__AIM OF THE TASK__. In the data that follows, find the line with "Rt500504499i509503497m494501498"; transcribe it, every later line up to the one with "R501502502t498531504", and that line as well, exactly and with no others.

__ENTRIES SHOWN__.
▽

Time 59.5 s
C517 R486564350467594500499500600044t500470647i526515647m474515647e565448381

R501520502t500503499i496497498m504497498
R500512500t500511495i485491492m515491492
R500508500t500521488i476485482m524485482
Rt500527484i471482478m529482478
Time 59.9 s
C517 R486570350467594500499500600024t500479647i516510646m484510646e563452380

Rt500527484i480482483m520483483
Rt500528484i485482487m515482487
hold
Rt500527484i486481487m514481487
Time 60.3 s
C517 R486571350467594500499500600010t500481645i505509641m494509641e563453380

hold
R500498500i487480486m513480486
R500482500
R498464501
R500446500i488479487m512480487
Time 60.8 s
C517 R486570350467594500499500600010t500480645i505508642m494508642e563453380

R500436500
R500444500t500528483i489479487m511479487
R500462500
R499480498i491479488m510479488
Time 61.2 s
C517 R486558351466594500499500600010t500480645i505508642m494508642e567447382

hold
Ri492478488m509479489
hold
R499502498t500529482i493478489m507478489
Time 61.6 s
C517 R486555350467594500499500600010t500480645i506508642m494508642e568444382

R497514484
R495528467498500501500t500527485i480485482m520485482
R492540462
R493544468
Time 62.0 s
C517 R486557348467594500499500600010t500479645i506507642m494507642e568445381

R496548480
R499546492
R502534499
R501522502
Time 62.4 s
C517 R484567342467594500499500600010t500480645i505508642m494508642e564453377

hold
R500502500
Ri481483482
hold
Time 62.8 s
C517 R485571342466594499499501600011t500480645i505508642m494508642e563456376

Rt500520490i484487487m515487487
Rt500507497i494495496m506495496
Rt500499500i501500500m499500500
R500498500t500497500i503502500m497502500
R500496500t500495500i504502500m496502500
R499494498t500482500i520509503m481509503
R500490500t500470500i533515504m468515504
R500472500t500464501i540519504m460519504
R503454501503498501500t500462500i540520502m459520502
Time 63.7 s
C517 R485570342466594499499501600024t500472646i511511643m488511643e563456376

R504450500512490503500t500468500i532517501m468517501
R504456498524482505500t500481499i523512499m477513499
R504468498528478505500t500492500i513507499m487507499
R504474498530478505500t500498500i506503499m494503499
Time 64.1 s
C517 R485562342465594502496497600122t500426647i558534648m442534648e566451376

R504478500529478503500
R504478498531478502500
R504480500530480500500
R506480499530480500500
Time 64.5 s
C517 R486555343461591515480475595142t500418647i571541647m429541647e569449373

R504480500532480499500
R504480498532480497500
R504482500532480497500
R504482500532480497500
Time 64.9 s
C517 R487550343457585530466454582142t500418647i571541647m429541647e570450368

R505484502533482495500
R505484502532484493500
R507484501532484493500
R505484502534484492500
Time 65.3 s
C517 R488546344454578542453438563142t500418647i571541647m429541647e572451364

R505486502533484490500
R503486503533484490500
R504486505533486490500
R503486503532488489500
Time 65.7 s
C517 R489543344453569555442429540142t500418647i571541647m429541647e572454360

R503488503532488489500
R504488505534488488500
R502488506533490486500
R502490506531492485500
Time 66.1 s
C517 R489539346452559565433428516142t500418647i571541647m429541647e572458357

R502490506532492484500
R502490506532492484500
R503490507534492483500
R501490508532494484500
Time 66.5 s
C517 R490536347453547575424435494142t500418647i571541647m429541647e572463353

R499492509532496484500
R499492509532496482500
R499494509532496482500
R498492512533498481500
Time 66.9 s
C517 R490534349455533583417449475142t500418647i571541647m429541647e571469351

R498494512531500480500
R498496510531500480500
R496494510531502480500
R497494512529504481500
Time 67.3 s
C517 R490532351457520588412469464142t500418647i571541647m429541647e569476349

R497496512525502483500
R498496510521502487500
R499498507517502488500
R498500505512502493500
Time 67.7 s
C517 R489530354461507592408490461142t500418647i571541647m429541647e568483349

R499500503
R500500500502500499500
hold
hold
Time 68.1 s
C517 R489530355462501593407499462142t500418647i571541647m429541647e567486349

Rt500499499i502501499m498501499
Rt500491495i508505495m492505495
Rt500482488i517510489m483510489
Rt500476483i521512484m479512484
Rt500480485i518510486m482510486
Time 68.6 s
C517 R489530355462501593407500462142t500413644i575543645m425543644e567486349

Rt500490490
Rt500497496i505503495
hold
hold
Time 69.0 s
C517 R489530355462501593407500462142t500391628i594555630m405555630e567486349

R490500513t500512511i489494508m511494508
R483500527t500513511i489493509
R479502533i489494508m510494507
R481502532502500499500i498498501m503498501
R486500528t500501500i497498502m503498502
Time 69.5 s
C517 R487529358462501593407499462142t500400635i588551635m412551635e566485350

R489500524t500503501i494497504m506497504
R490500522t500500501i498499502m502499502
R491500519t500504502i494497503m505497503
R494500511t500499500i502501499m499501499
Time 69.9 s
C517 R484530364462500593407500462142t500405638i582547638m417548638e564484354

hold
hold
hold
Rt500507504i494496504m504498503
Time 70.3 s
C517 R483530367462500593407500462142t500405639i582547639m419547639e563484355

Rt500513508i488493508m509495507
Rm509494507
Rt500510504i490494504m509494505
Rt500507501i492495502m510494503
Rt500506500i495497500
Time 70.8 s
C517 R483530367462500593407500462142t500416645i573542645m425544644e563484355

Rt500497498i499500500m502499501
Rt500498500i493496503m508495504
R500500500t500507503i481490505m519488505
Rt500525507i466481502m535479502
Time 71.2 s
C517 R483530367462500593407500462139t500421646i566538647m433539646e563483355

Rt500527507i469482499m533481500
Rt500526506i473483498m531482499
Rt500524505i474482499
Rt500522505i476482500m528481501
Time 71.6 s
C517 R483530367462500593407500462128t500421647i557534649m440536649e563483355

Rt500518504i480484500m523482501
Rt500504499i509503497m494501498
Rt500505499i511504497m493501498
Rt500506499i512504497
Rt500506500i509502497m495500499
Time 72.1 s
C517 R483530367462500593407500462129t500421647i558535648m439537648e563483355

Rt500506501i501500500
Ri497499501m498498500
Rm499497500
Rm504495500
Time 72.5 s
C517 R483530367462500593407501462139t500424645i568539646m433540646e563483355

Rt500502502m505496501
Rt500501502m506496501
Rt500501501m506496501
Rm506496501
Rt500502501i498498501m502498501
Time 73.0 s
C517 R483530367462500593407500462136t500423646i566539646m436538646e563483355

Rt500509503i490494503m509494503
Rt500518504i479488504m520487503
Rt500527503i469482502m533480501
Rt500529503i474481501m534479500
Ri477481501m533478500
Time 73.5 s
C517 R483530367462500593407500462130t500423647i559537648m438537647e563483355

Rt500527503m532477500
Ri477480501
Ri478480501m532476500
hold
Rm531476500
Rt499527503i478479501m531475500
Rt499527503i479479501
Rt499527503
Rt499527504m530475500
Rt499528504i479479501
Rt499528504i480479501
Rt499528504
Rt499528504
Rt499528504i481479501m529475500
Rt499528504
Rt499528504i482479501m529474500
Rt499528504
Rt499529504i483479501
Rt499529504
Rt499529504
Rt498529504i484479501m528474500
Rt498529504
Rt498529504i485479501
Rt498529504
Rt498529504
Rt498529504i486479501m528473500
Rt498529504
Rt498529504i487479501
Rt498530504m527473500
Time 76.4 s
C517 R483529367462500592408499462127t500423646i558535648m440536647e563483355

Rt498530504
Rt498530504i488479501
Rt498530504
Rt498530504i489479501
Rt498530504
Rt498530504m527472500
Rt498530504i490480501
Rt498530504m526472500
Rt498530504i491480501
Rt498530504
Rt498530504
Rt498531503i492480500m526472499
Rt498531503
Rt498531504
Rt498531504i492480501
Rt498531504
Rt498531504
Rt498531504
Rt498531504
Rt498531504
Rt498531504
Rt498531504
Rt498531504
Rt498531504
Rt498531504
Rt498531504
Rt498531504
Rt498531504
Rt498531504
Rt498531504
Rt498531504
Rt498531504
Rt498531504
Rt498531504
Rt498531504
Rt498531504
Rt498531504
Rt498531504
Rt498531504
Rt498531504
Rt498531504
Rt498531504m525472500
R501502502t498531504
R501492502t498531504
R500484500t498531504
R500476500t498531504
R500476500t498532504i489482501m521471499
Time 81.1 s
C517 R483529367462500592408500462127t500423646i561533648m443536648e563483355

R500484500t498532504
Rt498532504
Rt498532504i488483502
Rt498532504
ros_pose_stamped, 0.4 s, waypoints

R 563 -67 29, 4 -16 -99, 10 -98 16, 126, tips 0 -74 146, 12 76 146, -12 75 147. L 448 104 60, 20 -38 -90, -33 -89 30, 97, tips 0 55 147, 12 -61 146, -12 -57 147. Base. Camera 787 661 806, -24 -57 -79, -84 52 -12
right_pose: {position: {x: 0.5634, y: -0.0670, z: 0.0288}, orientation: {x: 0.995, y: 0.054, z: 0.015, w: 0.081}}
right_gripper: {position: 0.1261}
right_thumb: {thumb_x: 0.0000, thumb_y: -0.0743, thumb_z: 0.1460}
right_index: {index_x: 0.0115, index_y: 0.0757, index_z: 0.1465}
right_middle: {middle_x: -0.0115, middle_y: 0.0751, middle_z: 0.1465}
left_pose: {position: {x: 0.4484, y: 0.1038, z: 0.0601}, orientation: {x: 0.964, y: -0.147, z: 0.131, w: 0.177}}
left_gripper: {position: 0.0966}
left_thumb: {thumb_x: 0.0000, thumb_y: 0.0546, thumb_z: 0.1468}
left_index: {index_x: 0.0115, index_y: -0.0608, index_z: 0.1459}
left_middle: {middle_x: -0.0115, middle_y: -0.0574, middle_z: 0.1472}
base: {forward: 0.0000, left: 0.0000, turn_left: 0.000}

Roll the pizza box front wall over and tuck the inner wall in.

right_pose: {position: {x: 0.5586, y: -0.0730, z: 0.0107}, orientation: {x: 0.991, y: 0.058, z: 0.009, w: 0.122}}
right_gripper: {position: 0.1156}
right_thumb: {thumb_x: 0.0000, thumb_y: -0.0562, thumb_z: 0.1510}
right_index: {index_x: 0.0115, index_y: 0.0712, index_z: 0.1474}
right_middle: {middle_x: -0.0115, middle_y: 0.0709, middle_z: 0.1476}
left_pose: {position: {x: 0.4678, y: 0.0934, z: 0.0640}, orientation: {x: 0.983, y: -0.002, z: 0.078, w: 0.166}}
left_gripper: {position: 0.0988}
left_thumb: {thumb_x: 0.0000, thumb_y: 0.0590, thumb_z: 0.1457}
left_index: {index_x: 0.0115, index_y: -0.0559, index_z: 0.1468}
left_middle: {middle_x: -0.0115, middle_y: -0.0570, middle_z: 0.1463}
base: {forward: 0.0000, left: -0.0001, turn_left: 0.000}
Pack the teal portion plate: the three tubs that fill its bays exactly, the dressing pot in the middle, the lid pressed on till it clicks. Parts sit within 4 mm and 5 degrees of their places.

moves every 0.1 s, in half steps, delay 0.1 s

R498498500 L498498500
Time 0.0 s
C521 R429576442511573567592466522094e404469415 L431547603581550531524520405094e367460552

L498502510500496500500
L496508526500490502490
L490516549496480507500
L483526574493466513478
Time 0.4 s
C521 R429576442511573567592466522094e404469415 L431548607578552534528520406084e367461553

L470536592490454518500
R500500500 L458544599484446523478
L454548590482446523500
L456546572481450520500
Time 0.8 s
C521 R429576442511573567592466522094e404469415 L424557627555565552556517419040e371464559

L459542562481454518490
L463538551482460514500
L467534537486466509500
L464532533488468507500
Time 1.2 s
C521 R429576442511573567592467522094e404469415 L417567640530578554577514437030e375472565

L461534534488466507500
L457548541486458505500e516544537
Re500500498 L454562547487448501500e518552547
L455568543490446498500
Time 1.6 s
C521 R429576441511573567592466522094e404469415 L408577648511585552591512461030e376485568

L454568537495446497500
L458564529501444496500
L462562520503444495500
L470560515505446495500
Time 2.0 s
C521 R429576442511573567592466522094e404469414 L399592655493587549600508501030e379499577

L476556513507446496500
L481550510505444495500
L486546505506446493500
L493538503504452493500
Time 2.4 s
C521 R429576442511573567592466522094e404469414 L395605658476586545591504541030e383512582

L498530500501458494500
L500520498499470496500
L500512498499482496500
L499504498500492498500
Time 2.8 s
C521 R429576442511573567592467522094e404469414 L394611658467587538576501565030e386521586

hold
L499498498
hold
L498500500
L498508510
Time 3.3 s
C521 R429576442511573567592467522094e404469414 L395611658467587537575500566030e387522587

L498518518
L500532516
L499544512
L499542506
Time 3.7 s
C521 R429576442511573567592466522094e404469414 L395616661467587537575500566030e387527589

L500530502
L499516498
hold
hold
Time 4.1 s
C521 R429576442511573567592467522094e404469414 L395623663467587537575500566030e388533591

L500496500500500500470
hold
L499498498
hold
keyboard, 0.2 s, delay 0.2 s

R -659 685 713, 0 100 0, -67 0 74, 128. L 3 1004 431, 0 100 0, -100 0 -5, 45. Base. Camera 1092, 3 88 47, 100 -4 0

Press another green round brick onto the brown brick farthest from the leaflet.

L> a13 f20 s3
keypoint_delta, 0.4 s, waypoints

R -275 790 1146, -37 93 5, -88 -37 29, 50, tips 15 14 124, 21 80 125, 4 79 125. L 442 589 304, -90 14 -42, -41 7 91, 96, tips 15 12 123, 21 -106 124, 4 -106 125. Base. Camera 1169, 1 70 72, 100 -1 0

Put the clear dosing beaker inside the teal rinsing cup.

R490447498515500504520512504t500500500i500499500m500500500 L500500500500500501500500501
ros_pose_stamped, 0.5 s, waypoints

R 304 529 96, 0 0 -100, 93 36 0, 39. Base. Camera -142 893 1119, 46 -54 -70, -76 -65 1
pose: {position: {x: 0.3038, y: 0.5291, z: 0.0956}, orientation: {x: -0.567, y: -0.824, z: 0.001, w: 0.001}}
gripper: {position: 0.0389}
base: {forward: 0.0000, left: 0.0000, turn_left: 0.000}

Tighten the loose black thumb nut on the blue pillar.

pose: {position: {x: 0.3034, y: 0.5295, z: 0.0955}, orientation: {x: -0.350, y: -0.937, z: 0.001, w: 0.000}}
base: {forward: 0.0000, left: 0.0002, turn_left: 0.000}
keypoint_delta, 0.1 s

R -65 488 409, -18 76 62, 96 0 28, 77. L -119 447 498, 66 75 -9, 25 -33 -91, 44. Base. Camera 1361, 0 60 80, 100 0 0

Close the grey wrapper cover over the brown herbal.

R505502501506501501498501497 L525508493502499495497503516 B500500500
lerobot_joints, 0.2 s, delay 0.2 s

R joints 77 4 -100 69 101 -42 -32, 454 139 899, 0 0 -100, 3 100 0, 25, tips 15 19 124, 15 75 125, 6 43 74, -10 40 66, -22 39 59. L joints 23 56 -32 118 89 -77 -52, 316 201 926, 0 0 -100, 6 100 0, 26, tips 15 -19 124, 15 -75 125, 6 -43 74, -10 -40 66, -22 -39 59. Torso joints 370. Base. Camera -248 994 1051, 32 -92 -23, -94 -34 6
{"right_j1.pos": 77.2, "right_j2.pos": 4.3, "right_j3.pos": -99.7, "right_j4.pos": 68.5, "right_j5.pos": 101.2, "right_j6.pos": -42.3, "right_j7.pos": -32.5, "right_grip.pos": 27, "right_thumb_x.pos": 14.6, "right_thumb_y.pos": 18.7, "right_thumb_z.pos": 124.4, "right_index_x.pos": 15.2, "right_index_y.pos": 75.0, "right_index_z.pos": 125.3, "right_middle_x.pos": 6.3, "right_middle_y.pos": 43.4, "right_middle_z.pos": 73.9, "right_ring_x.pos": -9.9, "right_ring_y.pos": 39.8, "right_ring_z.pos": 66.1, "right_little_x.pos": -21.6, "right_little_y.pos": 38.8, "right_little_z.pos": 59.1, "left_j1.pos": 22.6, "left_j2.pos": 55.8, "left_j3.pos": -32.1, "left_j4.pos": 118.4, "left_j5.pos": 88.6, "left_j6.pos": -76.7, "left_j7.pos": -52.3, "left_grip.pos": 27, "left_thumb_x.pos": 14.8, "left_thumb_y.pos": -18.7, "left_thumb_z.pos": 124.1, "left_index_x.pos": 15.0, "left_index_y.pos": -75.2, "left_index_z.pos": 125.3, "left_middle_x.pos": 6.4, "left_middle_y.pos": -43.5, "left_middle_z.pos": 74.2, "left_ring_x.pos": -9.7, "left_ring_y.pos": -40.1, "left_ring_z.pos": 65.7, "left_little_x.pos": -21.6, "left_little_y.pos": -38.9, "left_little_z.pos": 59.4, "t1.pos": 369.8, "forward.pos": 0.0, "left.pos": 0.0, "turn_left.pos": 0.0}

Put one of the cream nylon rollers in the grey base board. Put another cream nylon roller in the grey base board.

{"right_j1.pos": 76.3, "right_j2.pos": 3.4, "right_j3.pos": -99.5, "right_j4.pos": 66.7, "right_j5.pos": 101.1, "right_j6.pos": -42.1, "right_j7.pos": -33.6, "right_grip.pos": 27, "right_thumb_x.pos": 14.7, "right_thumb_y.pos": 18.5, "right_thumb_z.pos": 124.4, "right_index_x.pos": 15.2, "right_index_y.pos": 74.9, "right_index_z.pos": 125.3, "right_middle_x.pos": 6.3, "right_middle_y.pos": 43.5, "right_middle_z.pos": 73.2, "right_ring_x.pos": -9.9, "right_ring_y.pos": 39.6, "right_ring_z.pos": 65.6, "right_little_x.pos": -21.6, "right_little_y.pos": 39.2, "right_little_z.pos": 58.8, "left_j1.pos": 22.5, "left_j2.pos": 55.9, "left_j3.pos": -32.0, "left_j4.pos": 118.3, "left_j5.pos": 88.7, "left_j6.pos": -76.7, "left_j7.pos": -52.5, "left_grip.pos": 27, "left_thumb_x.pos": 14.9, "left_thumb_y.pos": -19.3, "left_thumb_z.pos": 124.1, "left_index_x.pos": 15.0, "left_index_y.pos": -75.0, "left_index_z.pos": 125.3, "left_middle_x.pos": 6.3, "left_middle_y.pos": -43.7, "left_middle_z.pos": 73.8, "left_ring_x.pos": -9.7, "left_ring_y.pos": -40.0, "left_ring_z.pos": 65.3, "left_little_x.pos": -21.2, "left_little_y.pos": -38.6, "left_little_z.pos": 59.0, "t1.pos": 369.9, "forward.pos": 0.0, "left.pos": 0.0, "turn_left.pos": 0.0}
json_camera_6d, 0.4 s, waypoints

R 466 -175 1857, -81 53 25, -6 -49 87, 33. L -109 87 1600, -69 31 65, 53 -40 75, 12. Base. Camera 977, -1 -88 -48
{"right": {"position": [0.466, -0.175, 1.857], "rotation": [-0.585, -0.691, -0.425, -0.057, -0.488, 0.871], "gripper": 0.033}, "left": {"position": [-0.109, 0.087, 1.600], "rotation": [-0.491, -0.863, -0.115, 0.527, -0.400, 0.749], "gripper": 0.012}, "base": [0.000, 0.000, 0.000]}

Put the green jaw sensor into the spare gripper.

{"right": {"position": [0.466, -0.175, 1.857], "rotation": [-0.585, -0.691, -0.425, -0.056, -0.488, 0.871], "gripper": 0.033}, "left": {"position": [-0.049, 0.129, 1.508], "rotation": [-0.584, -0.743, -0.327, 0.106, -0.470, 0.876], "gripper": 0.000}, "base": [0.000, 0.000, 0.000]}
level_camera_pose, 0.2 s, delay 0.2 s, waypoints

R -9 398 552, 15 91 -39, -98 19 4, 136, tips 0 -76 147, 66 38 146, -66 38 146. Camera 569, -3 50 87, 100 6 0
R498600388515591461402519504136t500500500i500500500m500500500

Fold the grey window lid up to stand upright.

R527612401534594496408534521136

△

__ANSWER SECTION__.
Rt500504499i509503497m494501498
Rt500505499i511504497m493501498
Rt500506499i512504497
Rt500506500i509502497m495500499
Time 72.1 s
C517 R483530367462500593407500462129t500421647i558535648m439537648e563483355

Rt500506501i501500500
Ri497499501m498498500
Rm499497500
Rm504495500
Time 72.5 s
C517 R483530367462500593407501462139t500424645i568539646m433540646e563483355

Rt500502502m505496501
Rt500501502m506496501
Rt500501501m506496501
Rm506496501
Rt500502501i498498501m502498501
Time 73.0 s
C517 R483530367462500593407500462136t500423646i566539646m436538646e563483355

Rt500509503i490494503m509494503
Rt500518504i479488504m520487503
Rt500527503i469482502m533480501
Rt500529503i474481501m534479500
Ri477481501m533478500
Time 73.5 s
C517 R483530367462500593407500462130t500423647i559537648m438537647e563483355

Rt500527503m532477500
Ri477480501
Ri478480501m532476500
hold
Rm531476500
Rt499527503i478479501m531475500
Rt499527503i479479501
Rt499527503
Rt499527504m530475500
Rt499528504i479479501
Rt499528504i480479501
Rt499528504
Rt499528504
Rt499528504i481479501m529475500
Rt499528504
Rt499528504i482479501m529474500
Rt499528504
Rt499529504i483479501
Rt499529504
Rt499529504
Rt498529504i484479501m528474500
Rt498529504
Rt498529504i485479501
Rt498529504
Rt498529504
Rt498529504i486479501m528473500
Rt498529504
Rt498529504i487479501
Rt498530504m527473500
Time 76.4 s
C517 R483529367462500592408499462127t500423646i558535648m440536647e563483355

Rt498530504
Rt498530504i488479501
Rt498530504
Rt498530504i489479501
Rt498530504
Rt498530504m527472500
Rt498530504i490480501
Rt498530504m526472500
Rt498530504i491480501
Rt498530504
Rt498530504
Rt498531503i492480500m526472499
Rt498531503
Rt498531504
Rt498531504i492480501
Rt498531504
Rt498531504
Rt498531504
Rt498531504
Rt498531504
Rt498531504
Rt498531504
Rt498531504
Rt498531504
Rt498531504
Rt498531504
Rt498531504
Rt498531504
Rt498531504
Rt498531504
Rt498531504
Rt498531504
Rt498531504
Rt498531504
Rt498531504
Rt498531504
Rt498531504
Rt498531504
Rt498531504
Rt498531504
Rt498531504
Rt498531504m525472500
R501502502t498531504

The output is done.